Question

1. a baseball diamond is a square with side 90 ft. a batter hits the ball and runs to first base with a speed of 24 ft/s. at what rate is his distance from second base decreasing when he is halfway to first base?

Explanation:

Step1: Set up the variables

Let $x$ be the distance of the batter from home - plate. The side - length of the square baseball diamond is $a = 90$ ft. By the Pythagorean theorem, the distance $y$ from the batter to second base is $y=\sqrt{(90)^2+(90 - x)^2}=\sqrt{8100+(90 - x)^2}$.

Step2: Differentiate with respect to time $t$

Using the chain - rule, $\frac{dy}{dt}=\frac{1}{2\sqrt{8100+(90 - x)^2}}\times2(90 - x)(-1)\frac{dx}{dt}=\frac{-(90 - x)}{\sqrt{8100+(90 - x)^2}}\frac{dx}{dt}$.

Step3: Determine the values of $x$ and $\frac{dx}{dt}$

The batter runs to first base with a speed of $\frac{dx}{dt}=24$ ft/s. When the batter is halfway to first base, $x = 45$ ft.

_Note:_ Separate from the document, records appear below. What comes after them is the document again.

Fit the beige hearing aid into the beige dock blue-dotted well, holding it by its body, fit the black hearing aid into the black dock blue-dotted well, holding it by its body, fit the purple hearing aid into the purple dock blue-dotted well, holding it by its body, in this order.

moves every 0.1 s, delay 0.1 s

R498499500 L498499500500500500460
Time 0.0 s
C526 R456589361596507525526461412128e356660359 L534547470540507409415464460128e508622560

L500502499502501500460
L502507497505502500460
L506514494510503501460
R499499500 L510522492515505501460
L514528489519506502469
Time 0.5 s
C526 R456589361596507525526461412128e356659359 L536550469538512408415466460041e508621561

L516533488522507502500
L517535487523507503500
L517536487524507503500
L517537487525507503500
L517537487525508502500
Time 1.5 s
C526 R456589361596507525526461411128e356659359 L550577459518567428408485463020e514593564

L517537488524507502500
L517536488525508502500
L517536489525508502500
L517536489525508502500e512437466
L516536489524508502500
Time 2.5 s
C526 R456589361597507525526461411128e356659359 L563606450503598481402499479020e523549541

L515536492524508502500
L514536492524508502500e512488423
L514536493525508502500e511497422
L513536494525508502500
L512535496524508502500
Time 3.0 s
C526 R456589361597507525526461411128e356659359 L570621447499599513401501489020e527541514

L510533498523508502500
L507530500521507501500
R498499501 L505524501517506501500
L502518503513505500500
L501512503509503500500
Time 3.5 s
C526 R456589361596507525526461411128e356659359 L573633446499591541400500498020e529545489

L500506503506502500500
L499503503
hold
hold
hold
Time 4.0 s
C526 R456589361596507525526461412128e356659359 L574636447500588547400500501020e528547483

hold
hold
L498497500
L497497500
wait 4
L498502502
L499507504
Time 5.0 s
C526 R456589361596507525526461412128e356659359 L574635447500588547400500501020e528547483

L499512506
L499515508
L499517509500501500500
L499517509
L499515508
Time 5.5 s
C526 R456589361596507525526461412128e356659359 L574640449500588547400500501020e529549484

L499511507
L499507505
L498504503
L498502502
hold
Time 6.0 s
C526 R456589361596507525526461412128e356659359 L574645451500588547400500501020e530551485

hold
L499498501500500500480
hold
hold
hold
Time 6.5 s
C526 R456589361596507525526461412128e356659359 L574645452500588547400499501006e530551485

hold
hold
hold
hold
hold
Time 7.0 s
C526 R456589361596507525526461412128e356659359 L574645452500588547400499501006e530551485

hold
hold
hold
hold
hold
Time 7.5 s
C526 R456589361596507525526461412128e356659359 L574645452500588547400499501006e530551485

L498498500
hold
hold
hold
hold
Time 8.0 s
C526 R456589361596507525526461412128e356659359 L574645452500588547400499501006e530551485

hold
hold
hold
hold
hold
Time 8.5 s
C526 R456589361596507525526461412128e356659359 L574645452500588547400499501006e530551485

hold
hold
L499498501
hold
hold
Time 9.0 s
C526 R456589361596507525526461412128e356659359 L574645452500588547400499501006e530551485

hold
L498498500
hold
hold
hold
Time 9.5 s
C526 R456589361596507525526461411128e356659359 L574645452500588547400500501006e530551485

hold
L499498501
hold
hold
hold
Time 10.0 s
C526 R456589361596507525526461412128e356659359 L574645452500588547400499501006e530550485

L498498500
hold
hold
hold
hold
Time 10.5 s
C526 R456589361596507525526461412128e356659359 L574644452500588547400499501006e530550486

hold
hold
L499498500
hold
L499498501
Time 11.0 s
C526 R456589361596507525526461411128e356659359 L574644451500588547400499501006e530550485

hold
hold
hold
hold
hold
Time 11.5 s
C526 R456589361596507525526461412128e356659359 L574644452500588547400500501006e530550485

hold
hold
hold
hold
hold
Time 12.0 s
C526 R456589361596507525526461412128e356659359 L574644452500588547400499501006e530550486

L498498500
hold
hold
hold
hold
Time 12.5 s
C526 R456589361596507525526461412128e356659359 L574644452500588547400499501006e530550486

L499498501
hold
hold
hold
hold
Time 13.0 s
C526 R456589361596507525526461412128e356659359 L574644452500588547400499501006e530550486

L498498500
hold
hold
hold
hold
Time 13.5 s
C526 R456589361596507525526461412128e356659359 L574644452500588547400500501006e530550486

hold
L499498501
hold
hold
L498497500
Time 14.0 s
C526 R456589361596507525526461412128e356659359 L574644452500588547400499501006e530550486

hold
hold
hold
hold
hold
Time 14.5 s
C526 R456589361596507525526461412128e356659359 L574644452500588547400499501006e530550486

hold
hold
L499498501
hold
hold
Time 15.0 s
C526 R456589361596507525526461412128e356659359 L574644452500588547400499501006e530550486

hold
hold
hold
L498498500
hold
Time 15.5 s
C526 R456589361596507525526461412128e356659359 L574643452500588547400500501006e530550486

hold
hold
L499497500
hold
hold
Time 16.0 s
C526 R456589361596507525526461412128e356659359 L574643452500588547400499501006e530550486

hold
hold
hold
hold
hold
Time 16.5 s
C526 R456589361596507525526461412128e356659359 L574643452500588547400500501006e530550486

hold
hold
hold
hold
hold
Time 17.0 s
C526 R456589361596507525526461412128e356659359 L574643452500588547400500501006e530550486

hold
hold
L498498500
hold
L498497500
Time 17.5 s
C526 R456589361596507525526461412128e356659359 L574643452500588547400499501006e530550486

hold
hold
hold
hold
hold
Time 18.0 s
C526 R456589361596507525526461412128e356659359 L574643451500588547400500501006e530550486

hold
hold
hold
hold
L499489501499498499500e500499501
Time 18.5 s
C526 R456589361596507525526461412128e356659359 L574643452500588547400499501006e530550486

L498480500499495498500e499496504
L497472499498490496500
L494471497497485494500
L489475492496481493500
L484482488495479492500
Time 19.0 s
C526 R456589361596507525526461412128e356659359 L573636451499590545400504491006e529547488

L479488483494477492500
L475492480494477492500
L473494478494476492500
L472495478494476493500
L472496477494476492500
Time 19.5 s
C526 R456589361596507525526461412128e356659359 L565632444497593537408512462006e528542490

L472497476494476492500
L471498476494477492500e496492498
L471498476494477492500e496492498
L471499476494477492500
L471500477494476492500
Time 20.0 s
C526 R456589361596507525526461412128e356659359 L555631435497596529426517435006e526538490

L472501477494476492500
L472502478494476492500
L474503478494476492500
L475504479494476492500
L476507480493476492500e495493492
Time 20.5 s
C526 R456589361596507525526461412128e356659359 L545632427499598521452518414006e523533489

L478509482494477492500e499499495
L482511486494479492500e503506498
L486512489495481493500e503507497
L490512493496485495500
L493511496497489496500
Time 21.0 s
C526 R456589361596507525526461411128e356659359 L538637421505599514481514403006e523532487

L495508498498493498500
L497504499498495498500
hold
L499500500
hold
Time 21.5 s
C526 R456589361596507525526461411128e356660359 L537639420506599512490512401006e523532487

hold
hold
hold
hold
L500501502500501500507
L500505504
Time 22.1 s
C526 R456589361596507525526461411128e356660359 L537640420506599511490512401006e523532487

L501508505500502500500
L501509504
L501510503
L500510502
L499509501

Step4: Substitute the values into the derivative formula

Substitute $x = 45$ ft and $\frac{dx}{dt}=24$ ft/s into the formula for $\frac{dy}{dt}$.
\[

$$\begin{align*} \frac{dy}{dt}&=\frac{-(90 - 45)}{\sqrt{8100+(90 - 45)^2}}\times24\\ &=\frac{-45}{\sqrt{8100 + 2025}}\times24\\ &=\frac{-45}{\sqrt{10125}}\times24\\ &=\frac{-45}{100.62}\times24\\ &=\frac{-45\times24}{100.62}\\ &=\frac{-1080}{100.62}\approx - 10.73\text{ ft/s} \end{align*}$$

\]
The negative sign indicates that the distance $y$ is decreasing.

Answer:

The rate at which the distance from the batter to second base is decreasing is approximately $10.73$ ft/s.